Reinforcing loop (R5) shows the cause-and-effect-chain mechanism that exists between water conservation, sewage pollutant levels, operation, and maintenance costs of the WWTP systems, fund balances, and fee hikes.
Balancing loop (B1) shows that the reduction of total wastewater volume from water conservation will lower the operational and capital expenses and increase the fund balance. The increase of the fund balance will reduce the service-fee-increase rate, leading to a decrease in water conservation.
Figure 5 presents the interconnections between the WWC and WWTP systems. The total inflow volume received by a WWTP depends on the volume of inflow and infiltration (I&I) entering into the WWC pipe network system, and the volume of sewage generated by system users. While the revenue of the WWTP sector is generated based on consumers’ metered water, its operational expenses are based on the fraction of metered water plus the extraneous inflow and infiltration (I&I). Rehan et al. [
26] showed that the I&I makes a significant contribution to wastewater volume as the monthly volume of collected wastewater is 25% higher than the corresponding volume of metered water, and at peak-flow exceeds it by 74%.
Reinforcing loop (R6) shows that increasing the WWT fee will increase the water conservation rate, which in turn cause reduces the WWC revenue and the funds available for reinvestment and rehabilitation of the WWC pipes. This in turn leads to further deterioration of a WWC pipes (increases the condition grade), which increases I&I flowing into the WWTPs.
Marleni et al. [
29] demonstrated that water-use reduction in various water-demand management scenarios increases the concentration of sulfide and sulfate levels by 30% and 40%, respectively. These two compounds, which are the main source of hydrogen sulfide formation, will cause odor problems and corrosion of WWC pipes.

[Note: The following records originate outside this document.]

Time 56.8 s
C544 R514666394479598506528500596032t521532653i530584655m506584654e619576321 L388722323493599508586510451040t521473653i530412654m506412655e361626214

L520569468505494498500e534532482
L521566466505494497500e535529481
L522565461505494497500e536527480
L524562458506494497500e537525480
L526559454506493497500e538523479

Reinforcing loop (R7) shows that the increased pollutant concentration, from water conservation, will increase WWC pipes’ blockages rate, resulting in reduced service performance of the wastewater pipe network, and increase the willingness of service users to accept WWT fee hikes and pay for service improvements.
Figure 6 shows impacts of population growth and urban densification on WWC and WWTP systems.

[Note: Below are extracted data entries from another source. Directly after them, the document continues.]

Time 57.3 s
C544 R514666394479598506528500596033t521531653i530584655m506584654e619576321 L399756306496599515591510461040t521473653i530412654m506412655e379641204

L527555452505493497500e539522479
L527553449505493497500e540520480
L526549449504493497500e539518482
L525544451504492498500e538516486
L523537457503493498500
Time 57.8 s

Growing population with urban development will cause the WWC pipe-network length to extend and incur capital and operational costs for both the WWC and WWTP utilities. Sewage generation will increase with population growth and the I&I flow rate will increase due to WWC pipe network expansion. On the revenue side, population growth will increase the user-fee based revenues for both WWC and WWT due to the increased volume of metered water. Development charges are collected from land developers to cover the required capital work expenses.

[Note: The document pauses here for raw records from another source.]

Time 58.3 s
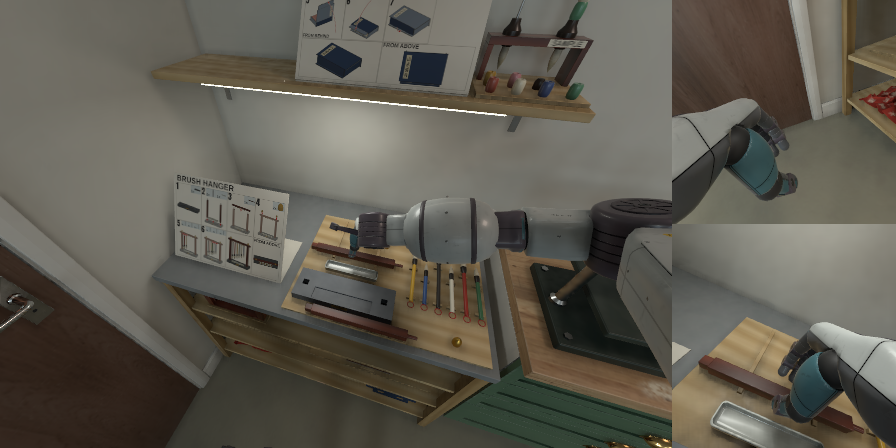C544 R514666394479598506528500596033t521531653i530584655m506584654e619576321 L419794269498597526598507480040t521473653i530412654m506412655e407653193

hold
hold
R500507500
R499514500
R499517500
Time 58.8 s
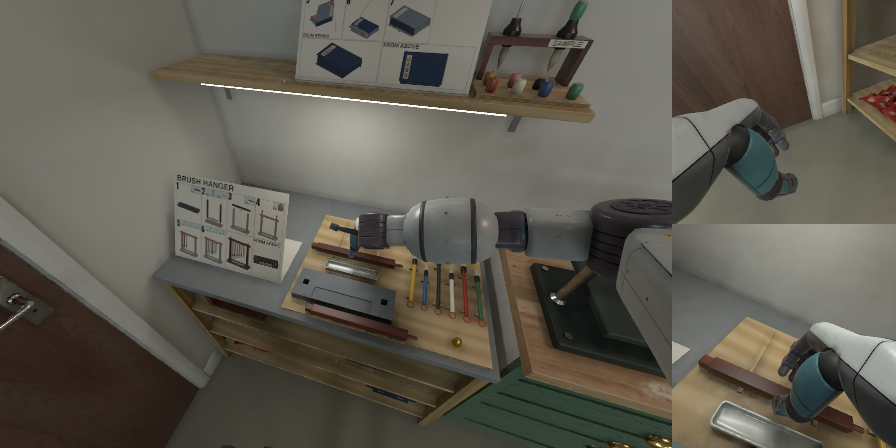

Figure 7 shows all developed interconnections and feedbacks (
Figure 3,
Figure 4,
Figure 5 and
Figure 6) between the WWTP and WWC physical, finance, and consumer sectors. It also depicts the related components contributing to GHG emissions from WWC and WWTP systems.
As discussed earlier, water conservation, as well as I&I reduction, will increase pollutant concentrations in wastewater. The increased BOD level will increase the methane gas yield as a main source of GHG emission from WWT processes [
23]. Construction and operation of new WWTP capacities, as well as the installation and operation of extended WWC pipe network, will increase the energy footprint of the whole system. Replacement of highly deteriorated pipes (ICG5) by open-cut trenching technologies can lead to traffic delays and consequently more GHG emissions from cars’ engine-fuel combustion [
30]. Water-demand reduction will also lead to a decrease in the energy footprint by reducing the energy-use in upstream water treatment and water distribution systems, which in turn will reduce GHG emission.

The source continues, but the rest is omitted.